10 Ağustos 1926'da SKF yönetim kurulu Gabrielsson ve Larson'ın projesine yeşil ışık yakmaya karar verdi. "Bize güven!"
Sadece iki gün sonra, SKF ve Assaf Gabrielsson arasında, proje için 10 prototipin ve tüm destekleyici belgelerin transferini öngören bir sözleşme imzalandı. Bu atama Volvo AB adlı bir şirkete yapılacaktı.
Bunu biliyor muydun? Volvo kelimesi Latinceden türemiştir ve rulmanların dönme hareketine bir gönderme olan "Yuvarlanıyorum" (yuvarlanıyorum) anlamına gelir. 1915 yılında tescil edilen Volvo markası aslen SKF şirketine aitti ve ABD için bir dizi özel rulmanı adlandırmak için yaratıldı.
Bu sözleşme aynı zamanda Assar'ın projeye yaptığı yatırımın tamamının ödenmesini de şart koşuyordu. Gustav Larson ayrıca tüm çalışmaları için para aldı. Yapmışlardı.
1 Ocak 1927'de ve üç yıllık yoğun çalışmanın ardından Assar Gabrielsson, Volvo'nun başkanı seçildi.
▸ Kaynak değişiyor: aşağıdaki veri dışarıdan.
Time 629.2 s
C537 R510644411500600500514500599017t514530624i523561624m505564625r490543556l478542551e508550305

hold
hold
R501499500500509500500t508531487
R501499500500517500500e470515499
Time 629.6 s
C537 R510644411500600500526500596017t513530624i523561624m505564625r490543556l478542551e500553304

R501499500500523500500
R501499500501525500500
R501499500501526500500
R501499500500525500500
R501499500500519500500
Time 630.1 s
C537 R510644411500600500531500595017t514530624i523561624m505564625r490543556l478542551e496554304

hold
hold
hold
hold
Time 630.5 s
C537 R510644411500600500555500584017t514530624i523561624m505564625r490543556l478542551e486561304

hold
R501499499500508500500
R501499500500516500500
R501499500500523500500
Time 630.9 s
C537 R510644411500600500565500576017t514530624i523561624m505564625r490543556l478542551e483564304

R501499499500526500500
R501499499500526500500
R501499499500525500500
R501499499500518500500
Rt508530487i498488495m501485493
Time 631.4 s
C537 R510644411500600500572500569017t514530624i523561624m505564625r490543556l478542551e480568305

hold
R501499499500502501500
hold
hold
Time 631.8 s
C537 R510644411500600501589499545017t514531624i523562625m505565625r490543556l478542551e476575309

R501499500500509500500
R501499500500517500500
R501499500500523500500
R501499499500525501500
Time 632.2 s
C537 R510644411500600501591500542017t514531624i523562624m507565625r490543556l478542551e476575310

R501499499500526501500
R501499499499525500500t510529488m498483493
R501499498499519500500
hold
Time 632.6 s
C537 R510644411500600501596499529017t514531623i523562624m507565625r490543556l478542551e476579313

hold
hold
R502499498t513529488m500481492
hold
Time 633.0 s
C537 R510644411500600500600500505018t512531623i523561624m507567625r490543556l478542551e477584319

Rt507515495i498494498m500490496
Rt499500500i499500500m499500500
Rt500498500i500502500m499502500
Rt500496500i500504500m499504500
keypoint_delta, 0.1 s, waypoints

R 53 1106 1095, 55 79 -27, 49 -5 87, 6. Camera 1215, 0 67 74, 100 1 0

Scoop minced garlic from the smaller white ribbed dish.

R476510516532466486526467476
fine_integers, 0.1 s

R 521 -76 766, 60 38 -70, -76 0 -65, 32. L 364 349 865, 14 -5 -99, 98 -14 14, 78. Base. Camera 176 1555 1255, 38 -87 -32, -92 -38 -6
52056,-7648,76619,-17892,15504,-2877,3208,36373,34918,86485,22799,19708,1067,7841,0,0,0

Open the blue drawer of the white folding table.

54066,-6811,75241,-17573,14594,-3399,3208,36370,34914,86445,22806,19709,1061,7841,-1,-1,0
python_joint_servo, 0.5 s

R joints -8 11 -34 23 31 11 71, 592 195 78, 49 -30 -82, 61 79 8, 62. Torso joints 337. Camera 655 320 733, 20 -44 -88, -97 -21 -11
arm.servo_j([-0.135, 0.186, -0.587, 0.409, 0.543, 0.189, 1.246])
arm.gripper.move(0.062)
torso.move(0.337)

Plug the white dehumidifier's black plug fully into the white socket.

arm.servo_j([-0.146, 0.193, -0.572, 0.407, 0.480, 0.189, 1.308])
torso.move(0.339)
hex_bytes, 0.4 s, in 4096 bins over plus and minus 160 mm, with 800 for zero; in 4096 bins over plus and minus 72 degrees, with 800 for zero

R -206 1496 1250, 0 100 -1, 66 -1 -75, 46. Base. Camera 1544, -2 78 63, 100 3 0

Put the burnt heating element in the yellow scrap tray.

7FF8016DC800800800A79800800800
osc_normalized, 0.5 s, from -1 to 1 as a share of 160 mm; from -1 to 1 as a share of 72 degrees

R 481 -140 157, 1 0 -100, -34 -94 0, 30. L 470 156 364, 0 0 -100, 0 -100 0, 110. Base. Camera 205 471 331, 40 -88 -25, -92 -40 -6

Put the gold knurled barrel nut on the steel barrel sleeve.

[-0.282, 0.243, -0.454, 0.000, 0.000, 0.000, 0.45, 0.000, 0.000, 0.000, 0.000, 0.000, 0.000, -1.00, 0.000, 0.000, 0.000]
Buna karşılık, Gustav Larson markanın başkan yardımcılığına getirildi ve AB Galco'ya veda etti.
Hikaye burada başlıyor
Beş ay sonra, saat 10.00'da İsveç markasının satış direktörü Hilmer Johansson, ilk üretim Volvo ÖV4'ü yollara çıkardı.
4 silindirli bir motorla donatılmış, siyah çamurluklara sahip koyu mavi bir üstü açık araba olan “Jakob” olarak bilinecek bir model – buraya bakın.
Volvo hikayesi gerçekten burada başlıyor ve daha anlatılacak çok şey var. Volvo'nun bu ay burada Razão Automóvel'de paylaşacağımız 90 yıllık maceraları ve talihsizlikleri, zorlukları ve zaferleri var.
Bu Volvo 90. Yıl Dönümüne Özel'in sonraki bölümlerini kaçırmamak için bizi takip edin.